Generative AI Engineer at JDIT Software Solutions Pvt. Ltd. (2025-01 – Present)
Project: Agentic AI & Clinical RAG Platform — Client: Philips
- Designed and deployed autonomous multi-agent workflows in Python using LangGraph and LangChain, automating a majority of unstructured clinical data processing and reducing the clinical team's manual review workload.
- Developed Python orchestration services and REST APIs (FastAPI, Boto3) connecting agentic workflows to Amazon Bedrock (Anthropic Claude), standardizing tool-calling across agents and accelerating development.
- Engineered automated Python data pipelines from Bedrock to Amazon QuickSight, replacing manual/batch reporting with near real-time clinical analytics dashboards.
- Architected a RAG pipeline over a large corpus of clinical records using Amazon Bedrock, improving retrieval relevance and end-to-end response latency.

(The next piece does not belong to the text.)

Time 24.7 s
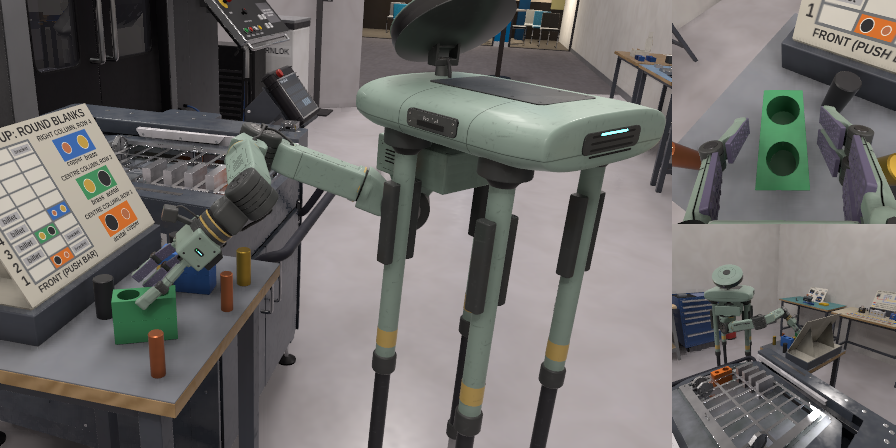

- Configured Amazon Bedrock Guardrails and custom Python prompt-safety filters to block prompt injection and unsafe content with minimal added latency.
- Fine-tuned domain-specific open-source LLMs (7B/13B) using LoRA/QLoRA in Python, reducing GPU memory requirements and improving NER performance on evaluation data.
- Wrote Python scripts to curate, clean, and validate large training/evaluation datasets, contributing to fewer hallucinations observed in production.
- Partnered with cross-functional stakeholders to translate business requirements into GenAI solution design and delivery.
Software Engineer at LTIMindtree (2021-07 – 2025-01)
Project: CGMS (Continuous Glucose Monitoring System) — Client: Dexcom
- Designed and managed scalable, secure, highly available infrastructure on Google Cloud Platform (GCP), with IaC via Terraform and Deployment Manager supported by Python automation scripts.
- Built and optimized CI/CD pipelines using Cloud Build, GitHub Actions, and Jenkins, including custom Python build and deployment scripts.
- Implemented and managed Google Kubernetes Engine (GKE) clusters, including auto scaling, monitoring, and security configuration (IAM, VPC Service Controls, Cloud Armor, ITIL).
- Wrote Python-based Cloud Functions and monitoring scripts for proactive alerting in Cloud Monitoring, catching the majority of CPU/memory bottlenecks before they caused SLA breaches.
- Supported microservices architecture and service mesh using Cloud Run and Cloud Functions, with Python as the primary runtime language.
- Led production incident response and root cause analysis (RCA), building Python log-analysis tooling that improved MTTD and MTTR across GKE services.
Software Engineer at LTIMindtree (2021-07 – 2025-01)
Project: Anaplan Upload — Client: Johnson & Johnson
- Provided application support and monitored metrics/logs using Python scripts to proactively resolve performance bottlenecks within SLA.
- Analyzed performance metrics and user feedback, and managed tickets/service requests to drive continuous improvement.